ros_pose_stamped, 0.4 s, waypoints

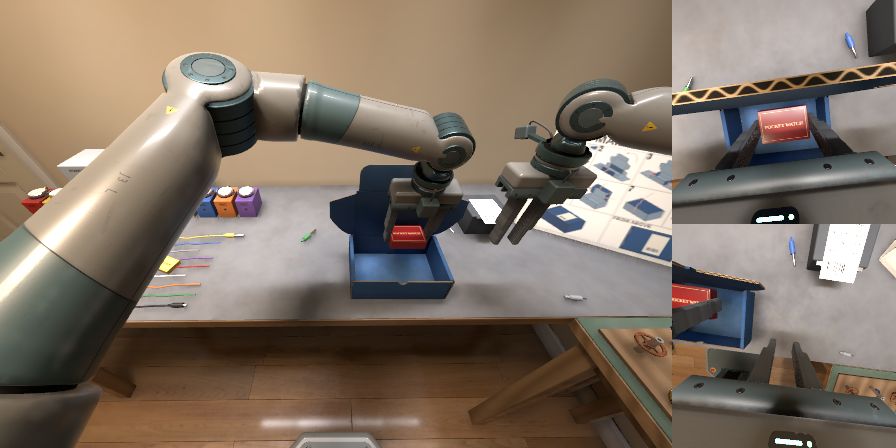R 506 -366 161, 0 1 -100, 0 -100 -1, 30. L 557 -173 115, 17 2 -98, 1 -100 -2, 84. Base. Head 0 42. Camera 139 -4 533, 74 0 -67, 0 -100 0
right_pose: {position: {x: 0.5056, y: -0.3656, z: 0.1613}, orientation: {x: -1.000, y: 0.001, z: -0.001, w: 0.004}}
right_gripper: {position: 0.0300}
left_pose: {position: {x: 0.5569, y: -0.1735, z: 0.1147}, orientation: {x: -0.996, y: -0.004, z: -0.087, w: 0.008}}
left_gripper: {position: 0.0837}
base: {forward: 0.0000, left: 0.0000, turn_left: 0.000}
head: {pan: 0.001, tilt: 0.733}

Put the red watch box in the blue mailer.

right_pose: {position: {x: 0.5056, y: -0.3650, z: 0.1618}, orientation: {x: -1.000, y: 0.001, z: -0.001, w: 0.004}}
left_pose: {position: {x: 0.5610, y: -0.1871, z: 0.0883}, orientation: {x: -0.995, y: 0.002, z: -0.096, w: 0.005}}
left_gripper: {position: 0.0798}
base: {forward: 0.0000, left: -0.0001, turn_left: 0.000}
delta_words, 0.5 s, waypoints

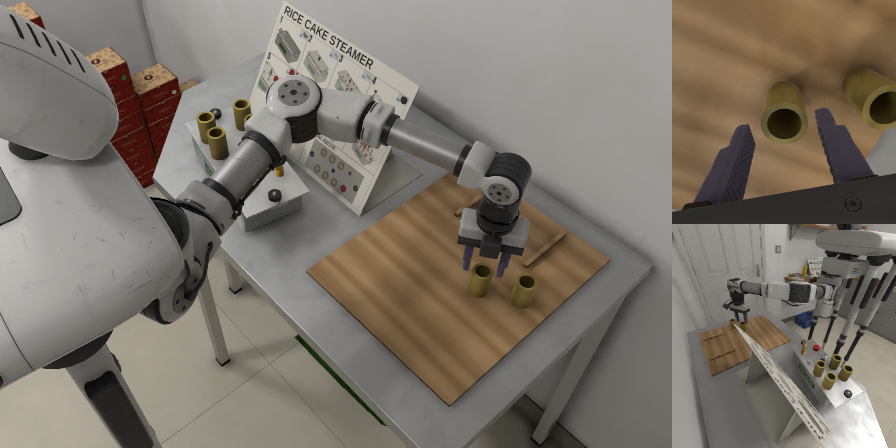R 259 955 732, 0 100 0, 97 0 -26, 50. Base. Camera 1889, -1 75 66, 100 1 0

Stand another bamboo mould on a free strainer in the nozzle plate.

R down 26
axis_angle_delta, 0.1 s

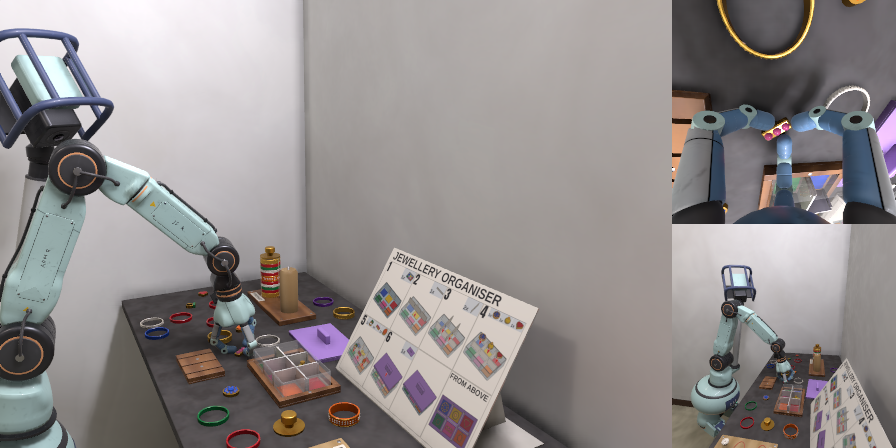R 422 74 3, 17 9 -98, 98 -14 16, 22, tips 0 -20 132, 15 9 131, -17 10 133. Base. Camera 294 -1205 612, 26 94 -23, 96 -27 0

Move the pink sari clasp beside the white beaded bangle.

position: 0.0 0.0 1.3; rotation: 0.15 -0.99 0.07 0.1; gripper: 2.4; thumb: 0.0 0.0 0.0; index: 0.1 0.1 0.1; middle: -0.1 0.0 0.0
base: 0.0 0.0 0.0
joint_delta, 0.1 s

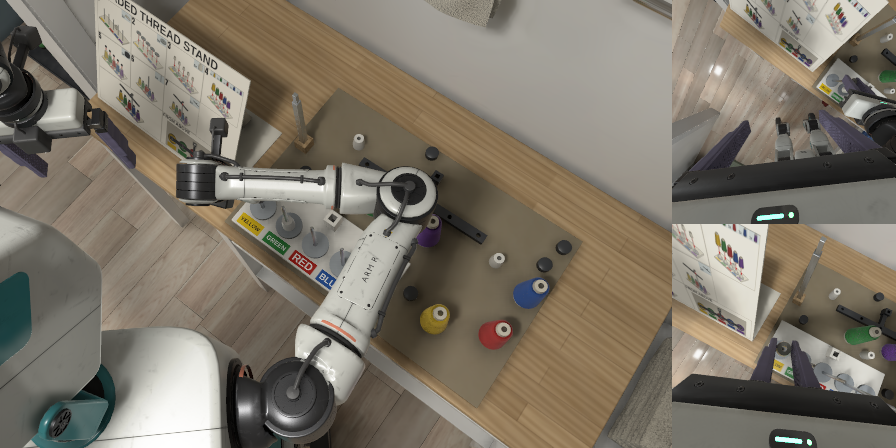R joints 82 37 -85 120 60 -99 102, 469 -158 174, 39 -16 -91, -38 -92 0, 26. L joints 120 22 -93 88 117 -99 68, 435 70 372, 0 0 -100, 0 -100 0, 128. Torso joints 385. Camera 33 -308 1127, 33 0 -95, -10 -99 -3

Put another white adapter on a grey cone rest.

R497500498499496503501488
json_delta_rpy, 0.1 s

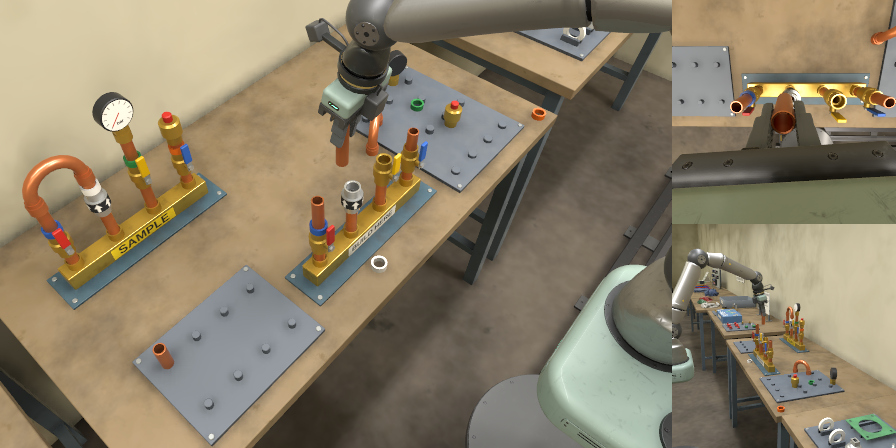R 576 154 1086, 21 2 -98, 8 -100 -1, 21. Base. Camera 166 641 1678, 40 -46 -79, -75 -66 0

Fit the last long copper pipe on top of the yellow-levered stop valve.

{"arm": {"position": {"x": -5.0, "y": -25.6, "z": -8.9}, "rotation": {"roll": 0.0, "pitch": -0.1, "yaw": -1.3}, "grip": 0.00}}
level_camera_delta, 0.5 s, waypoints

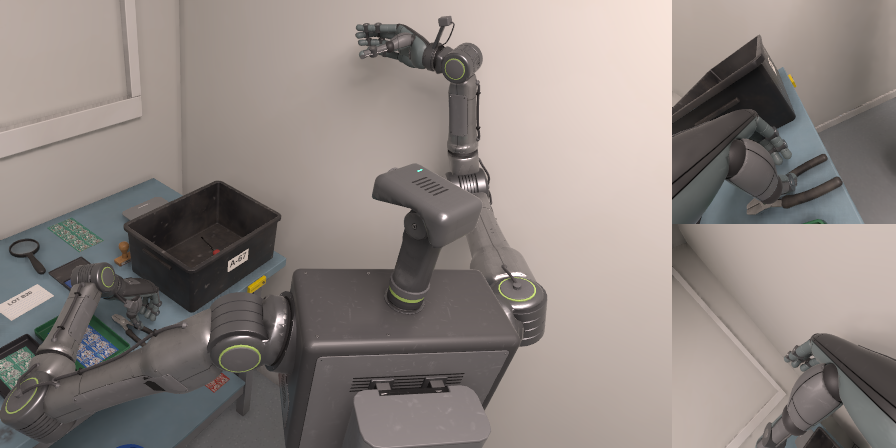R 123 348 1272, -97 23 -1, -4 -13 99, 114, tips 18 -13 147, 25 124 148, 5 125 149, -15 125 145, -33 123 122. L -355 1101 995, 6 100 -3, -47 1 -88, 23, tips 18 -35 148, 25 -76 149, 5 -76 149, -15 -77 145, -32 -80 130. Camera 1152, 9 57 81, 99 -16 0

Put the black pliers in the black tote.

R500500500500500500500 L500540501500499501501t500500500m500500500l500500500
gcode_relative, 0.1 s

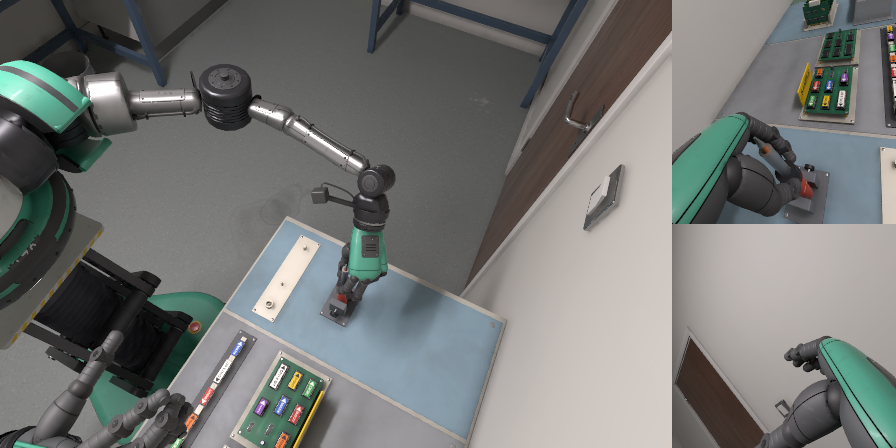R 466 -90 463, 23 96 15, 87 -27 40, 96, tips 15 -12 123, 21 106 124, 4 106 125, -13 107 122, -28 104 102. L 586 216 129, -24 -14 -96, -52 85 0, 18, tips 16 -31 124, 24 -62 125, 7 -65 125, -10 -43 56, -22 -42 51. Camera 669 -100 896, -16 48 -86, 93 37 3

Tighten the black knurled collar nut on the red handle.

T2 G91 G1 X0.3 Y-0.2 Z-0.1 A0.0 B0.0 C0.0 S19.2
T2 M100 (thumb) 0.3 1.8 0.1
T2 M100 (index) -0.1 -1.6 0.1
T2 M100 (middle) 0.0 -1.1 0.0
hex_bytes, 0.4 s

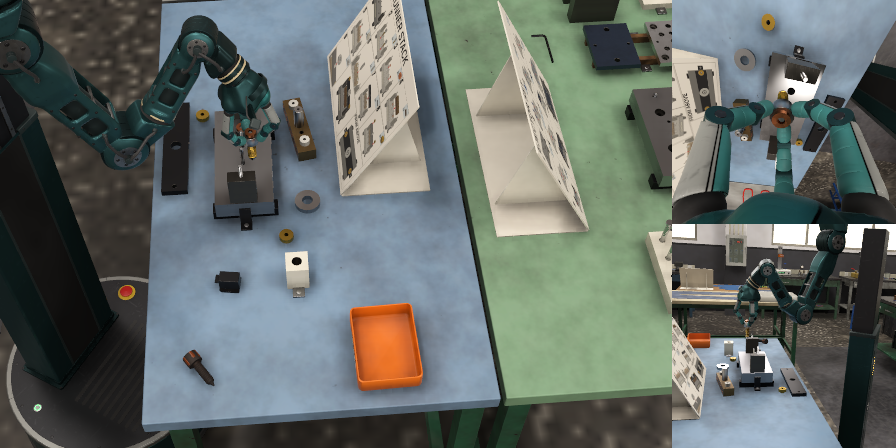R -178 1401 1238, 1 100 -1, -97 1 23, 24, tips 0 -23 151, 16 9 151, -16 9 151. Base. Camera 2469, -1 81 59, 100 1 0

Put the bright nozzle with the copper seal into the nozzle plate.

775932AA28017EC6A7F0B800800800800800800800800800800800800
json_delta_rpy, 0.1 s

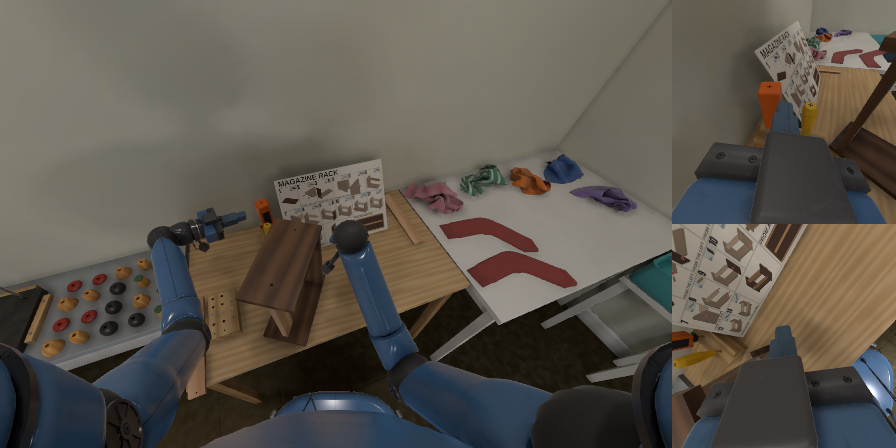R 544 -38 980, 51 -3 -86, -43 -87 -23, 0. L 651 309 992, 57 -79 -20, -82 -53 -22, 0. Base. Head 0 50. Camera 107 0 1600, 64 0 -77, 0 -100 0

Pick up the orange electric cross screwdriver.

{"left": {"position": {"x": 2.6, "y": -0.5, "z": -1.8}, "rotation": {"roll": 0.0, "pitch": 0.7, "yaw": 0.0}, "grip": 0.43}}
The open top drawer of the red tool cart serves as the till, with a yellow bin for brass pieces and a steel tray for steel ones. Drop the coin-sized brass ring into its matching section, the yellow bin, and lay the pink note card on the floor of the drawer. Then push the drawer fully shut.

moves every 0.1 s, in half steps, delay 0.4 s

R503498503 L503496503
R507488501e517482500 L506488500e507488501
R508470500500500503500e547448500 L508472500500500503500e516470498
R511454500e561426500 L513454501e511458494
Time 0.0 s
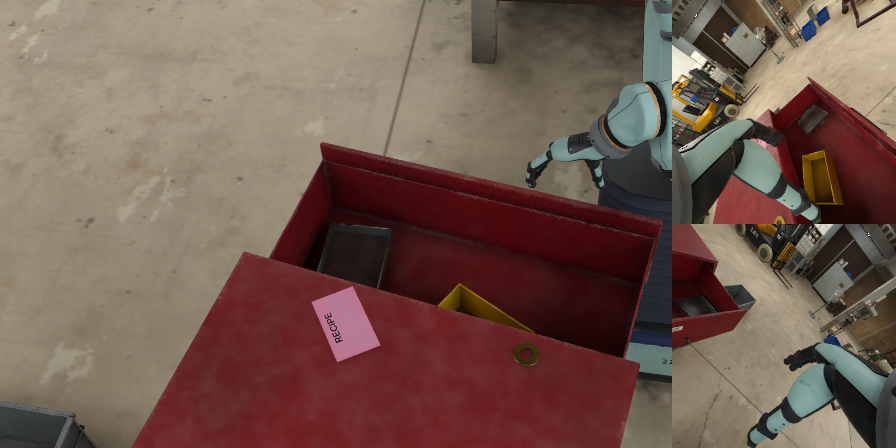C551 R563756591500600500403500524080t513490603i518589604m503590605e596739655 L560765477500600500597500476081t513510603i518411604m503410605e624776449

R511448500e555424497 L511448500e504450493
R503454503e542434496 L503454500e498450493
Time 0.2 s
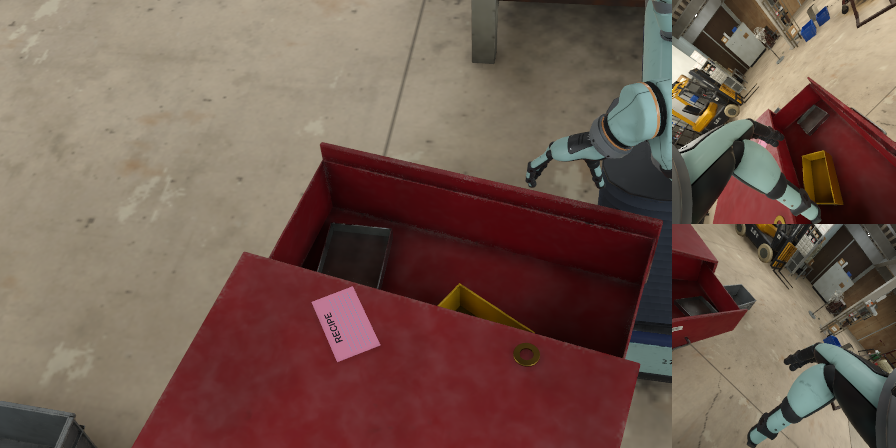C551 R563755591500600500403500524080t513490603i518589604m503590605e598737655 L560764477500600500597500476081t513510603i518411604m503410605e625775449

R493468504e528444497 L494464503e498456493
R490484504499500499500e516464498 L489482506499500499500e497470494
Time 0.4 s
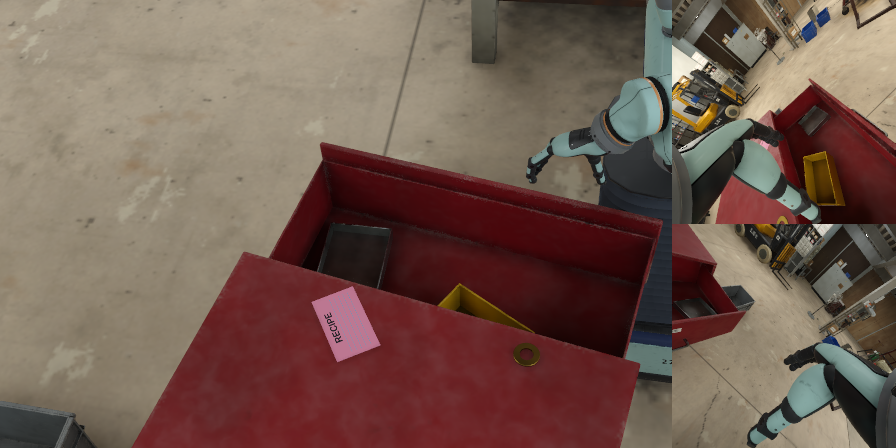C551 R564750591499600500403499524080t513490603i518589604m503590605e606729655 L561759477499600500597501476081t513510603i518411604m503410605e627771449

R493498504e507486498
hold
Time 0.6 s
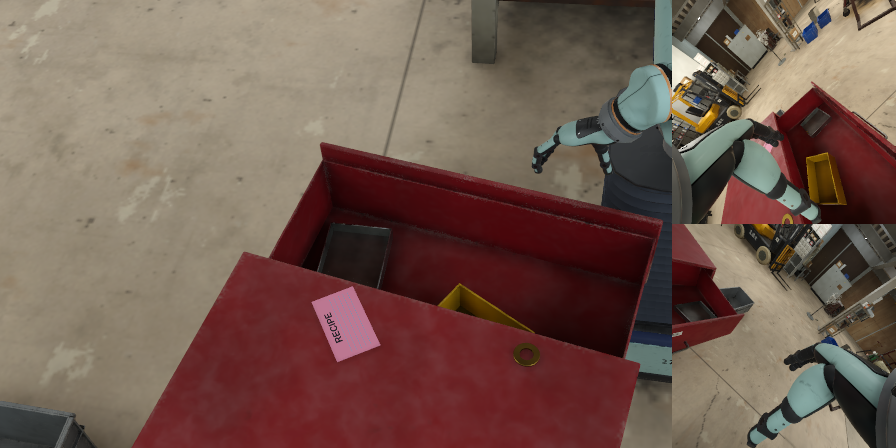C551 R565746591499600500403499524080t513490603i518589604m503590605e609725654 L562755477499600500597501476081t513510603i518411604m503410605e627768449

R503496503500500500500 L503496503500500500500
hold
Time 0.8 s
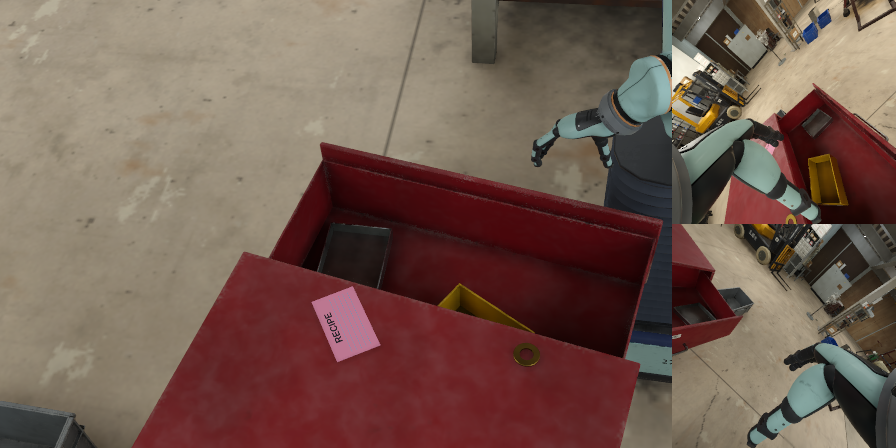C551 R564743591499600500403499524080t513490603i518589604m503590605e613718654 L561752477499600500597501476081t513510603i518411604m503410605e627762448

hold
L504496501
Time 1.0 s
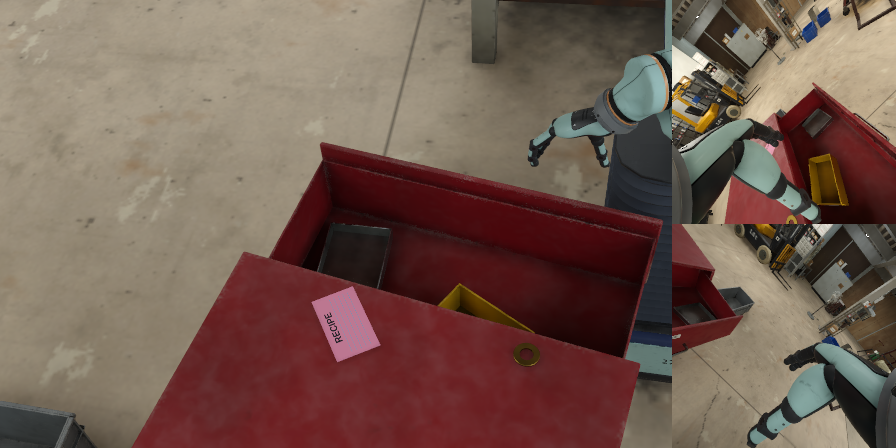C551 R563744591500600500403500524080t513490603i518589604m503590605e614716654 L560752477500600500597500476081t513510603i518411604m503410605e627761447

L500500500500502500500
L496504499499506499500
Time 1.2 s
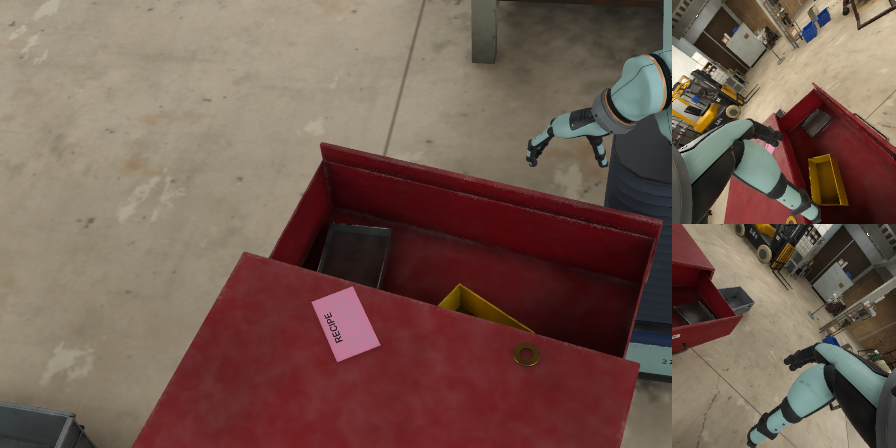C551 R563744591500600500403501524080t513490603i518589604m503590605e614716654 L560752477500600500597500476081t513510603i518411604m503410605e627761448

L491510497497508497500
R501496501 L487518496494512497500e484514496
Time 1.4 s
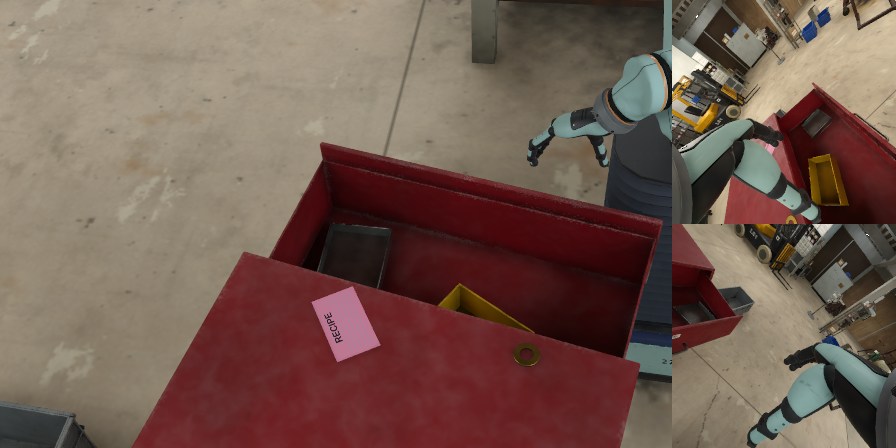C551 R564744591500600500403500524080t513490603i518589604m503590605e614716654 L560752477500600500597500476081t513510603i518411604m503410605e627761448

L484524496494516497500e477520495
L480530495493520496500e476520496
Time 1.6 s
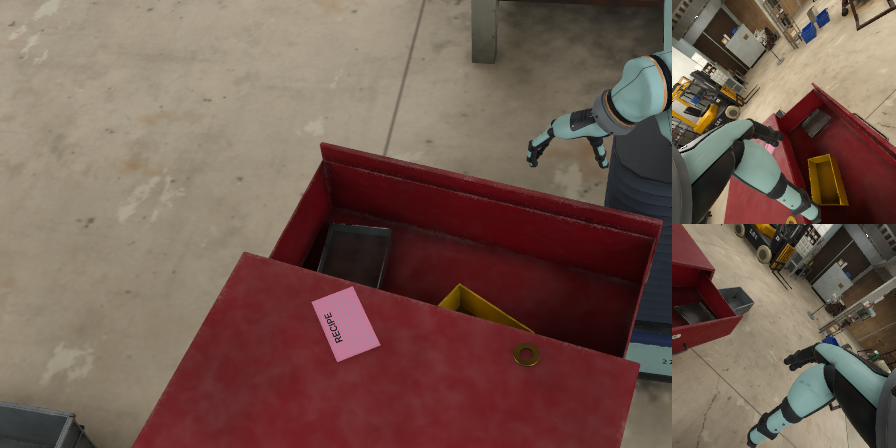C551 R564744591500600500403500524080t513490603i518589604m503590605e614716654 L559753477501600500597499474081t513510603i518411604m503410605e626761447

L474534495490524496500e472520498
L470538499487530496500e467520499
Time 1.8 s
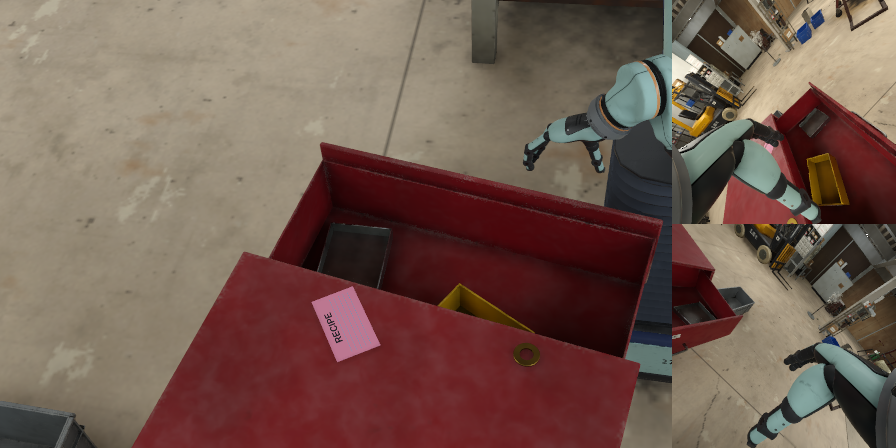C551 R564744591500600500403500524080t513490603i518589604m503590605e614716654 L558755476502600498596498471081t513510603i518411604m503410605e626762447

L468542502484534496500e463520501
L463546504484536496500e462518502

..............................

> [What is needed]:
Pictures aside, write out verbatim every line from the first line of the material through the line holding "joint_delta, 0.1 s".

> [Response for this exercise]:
ros_pose_stamped, 0.4 s, waypoints

R 506 -366 161, 0 1 -100, 0 -100 -1, 30. L 557 -173 115, 17 2 -98, 1 -100 -2, 84. Base. Head 0 42. Camera 139 -4 533, 74 0 -67, 0 -100 0
right_pose: {position: {x: 0.5056, y: -0.3656, z: 0.1613}, orientation: {x: -1.000, y: 0.001, z: -0.001, w: 0.004}}
right_gripper: {position: 0.0300}
left_pose: {position: {x: 0.5569, y: -0.1735, z: 0.1147}, orientation: {x: -0.996, y: -0.004, z: -0.087, w: 0.008}}
left_gripper: {position: 0.0837}
base: {forward: 0.0000, left: 0.0000, turn_left: 0.000}
head: {pan: 0.001, tilt: 0.733}

Put the red watch box in the blue mailer.

right_pose: {position: {x: 0.5056, y: -0.3650, z: 0.1618}, orientation: {x: -1.000, y: 0.001, z: -0.001, w: 0.004}}
left_pose: {position: {x: 0.5610, y: -0.1871, z: 0.0883}, orientation: {x: -0.995, y: 0.002, z: -0.096, w: 0.005}}
left_gripper: {position: 0.0798}
base: {forward: 0.0000, left: -0.0001, turn_left: 0.000}
delta_words, 0.5 s, waypoints

R 259 955 732, 0 100 0, 97 0 -26, 50. Base. Camera 1889, -1 75 66, 100 1 0

Stand another bamboo mould on a free strainer in the nozzle plate.

R down 26
axis_angle_delta, 0.1 s

R 422 74 3, 17 9 -98, 98 -14 16, 22, tips 0 -20 132, 15 9 131, -17 10 133. Base. Camera 294 -1205 612, 26 94 -23, 96 -27 0

Move the pink sari clasp beside the white beaded bangle.

position: 0.0 0.0 1.3; rotation: 0.15 -0.99 0.07 0.1; gripper: 2.4; thumb: 0.0 0.0 0.0; index: 0.1 0.1 0.1; middle: -0.1 0.0 0.0
base: 0.0 0.0 0.0
joint_delta, 0.1 s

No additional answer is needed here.